Traffic stops case study

We’re going to take what we’ve learned so far and do some spatial analysis of traffic stops.

Goal: We’ll figure out which town and census tract each stop occurred in and then pull in demographic data from the Census to determine what types of neighborhoods police tend to pull people over more often.

You could conduct this analysis using software like ArcGIS or QGIS, but we’re going to be doing it all in R.

It is better to stay in a single environment from data importing, to analysis, to exporting visualizations because the produced scripts make it easier for others (including your future self) to replicate and verify your work in the future.

Start with the data. It’s raw traffic stops between 2013 and 2014. It includes race, reasons for the stop, and many other factors. The state of Connecticut collects this information from all police departments but only a handful of them included location-specific information. Researchers at Central Connecticut State University’s Center for Municipal and Regional Policy geolocated as many as possible, focusing on eight departments that showed signs of racial profiling.

About 34,000 stops were geolocated.

We’re looking specifically at Hamden for this case study— so about 5,500 stops. We’ll revisit the other towns later.

Let’s load the packages and data we’ll need.

# if you don't have any of these packages installed yet, uncomment and run the lines below
#install.packages("tidycensus", "ggplot2", "dplyr", "sf", "readr")

library(tidycensus)
library(ggplot2)
library(dplyr)
library(sf)
library(readr)

stops <- read_csv("data/hamden_stops.csv")
View(stops)

Let’s get rid of some of the bad data– where there was no latitude or longitude data (Don’t worry, that’s only about two percent of the data).

stops <- filter(stops, InterventionLocationLatitude!=0)

Let’s map what we’ve got. Let’s download the Census tract shape files in Hamden’s county– New Haven County– with tigris.

# If you don't have tigris installed yet, uncomment the line below and run
#install.packages("tigris")

library(tigris)

# set sf option

options(tigris_class = "sf")

new_haven <- tracts(state="CT", county="New Haven", cb=T)

#If cb is set to TRUE, download a generalized (1:500k) counties file.
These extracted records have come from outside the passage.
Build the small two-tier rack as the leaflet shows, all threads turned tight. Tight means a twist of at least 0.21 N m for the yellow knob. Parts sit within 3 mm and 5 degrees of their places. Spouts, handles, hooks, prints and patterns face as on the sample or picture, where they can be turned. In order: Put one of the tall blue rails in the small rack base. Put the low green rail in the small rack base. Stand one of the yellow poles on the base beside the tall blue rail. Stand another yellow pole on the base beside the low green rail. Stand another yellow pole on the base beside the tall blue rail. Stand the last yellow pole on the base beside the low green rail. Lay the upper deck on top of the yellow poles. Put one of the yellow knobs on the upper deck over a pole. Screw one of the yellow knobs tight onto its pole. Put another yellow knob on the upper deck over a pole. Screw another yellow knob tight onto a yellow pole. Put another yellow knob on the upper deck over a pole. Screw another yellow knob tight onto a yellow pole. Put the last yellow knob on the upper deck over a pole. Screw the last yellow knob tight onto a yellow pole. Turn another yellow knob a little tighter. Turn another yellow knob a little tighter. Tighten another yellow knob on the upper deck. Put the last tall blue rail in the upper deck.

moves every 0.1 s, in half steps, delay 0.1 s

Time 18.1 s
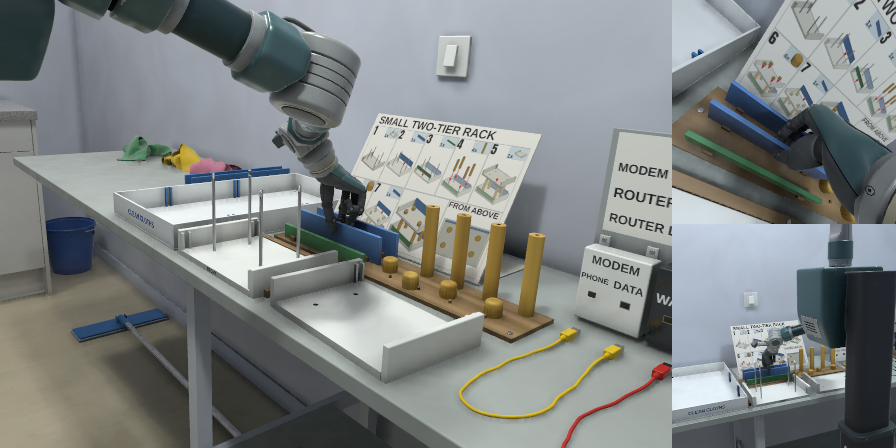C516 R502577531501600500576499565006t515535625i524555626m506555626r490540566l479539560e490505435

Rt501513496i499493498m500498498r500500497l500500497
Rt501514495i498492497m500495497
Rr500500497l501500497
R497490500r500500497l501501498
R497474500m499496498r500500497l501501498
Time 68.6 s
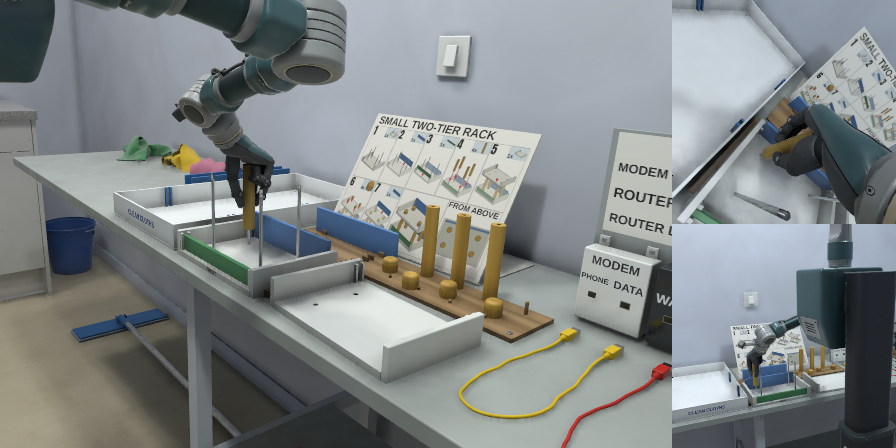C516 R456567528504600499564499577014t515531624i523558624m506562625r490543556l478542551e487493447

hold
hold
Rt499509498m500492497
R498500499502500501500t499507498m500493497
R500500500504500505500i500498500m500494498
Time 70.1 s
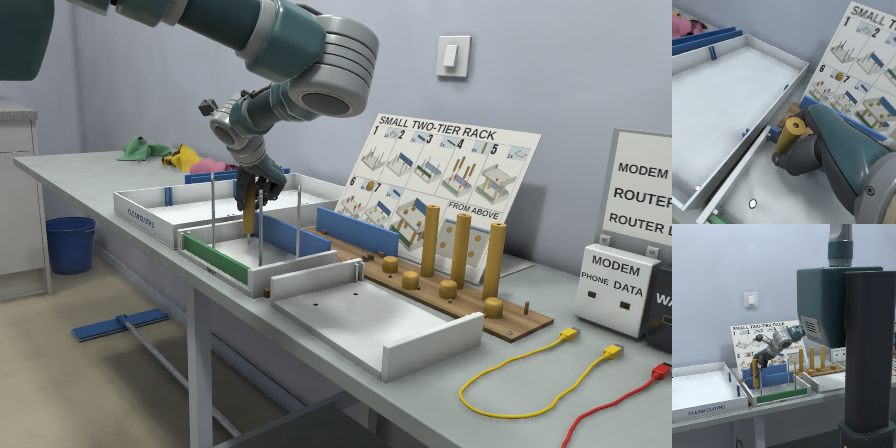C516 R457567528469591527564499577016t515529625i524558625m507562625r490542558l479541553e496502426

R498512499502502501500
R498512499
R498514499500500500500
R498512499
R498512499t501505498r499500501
Defaults to FALSE (the most detailed TIGER file).
ggplot(new_haven) + 
  geom_sf(color="white") +
  geom_point(data=stops, aes(x=InterventionLocationLongitude, y=InterventionLocationLatitude), color="red", alpha=0.05) +
  #geom_point(data=stops_spatial, aes(x=lon, y=lat), color="blue") +
  theme_void() +
  theme(panel.grid.major = element_line(colour = 'transparent')) +
  labs(title="Traffic stops in Hamden")

Alright, it’s a start.

Deeper analysis

If you have a data set with latitude and longitude information, it’s easy to just throw it on a map with a dot for every instance.

But what would that tell you? You see the intensity of the cluster of dots over the area but that’s it.
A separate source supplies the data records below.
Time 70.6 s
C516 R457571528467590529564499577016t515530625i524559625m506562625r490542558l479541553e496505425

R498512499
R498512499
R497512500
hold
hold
If there’s no context or explanation it’s a flashy visualization and that’s it.

Heat map

One way is to visualize the distribution of stops.

We’ll use the stat_density2d() function within ggplot2 and use coord_map() and xlim and ylim to set the boundaries on the map so it’s zoomed in more.
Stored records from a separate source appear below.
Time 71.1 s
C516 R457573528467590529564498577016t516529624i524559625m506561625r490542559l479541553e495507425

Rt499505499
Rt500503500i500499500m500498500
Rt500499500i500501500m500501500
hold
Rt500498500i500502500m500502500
When you’re stacking ggplots or dplyr commands, the line can’t end with a + or a %>% normally, right? Well, if you stick a NULL at the last line, you can have the + or %>% precede it. This is kind of an advanced tip for folks who play around with scripts and are tired of commenting out before the + or %>%.

ggplot() +
  geom_sf(data=new_haven, color = "#777777", fill=NA, size=0.2) +
  stat_density2d(data=stops, show.legend=F, aes(x=InterventionLocationLongitude, y=InterventionLocationLatitude, fill=..level.., alpha=..level..), geom="polygon", size=4, bins=10) +
  scale_fill_gradient(low="deepskyblue2", high="firebrick1", name="Distribution") +
  coord_sf(xlim=c(-73.067649, -72.743739), ylim=c(41.280972, 41.485011)) +
  labs(x=NULL, y=NULL, 
                  title="Traffic stops distribution around Hamden",
                  subtitle=NULL,
                  caption="Source: data.ct.gov") +
  theme_void() +
  theme(panel.grid.major = element_line(colour = 'transparent'))

That’s interesting.

What’s nice about ggplot2, is the functionality called facets, which allows the construction of small multiples based on factors.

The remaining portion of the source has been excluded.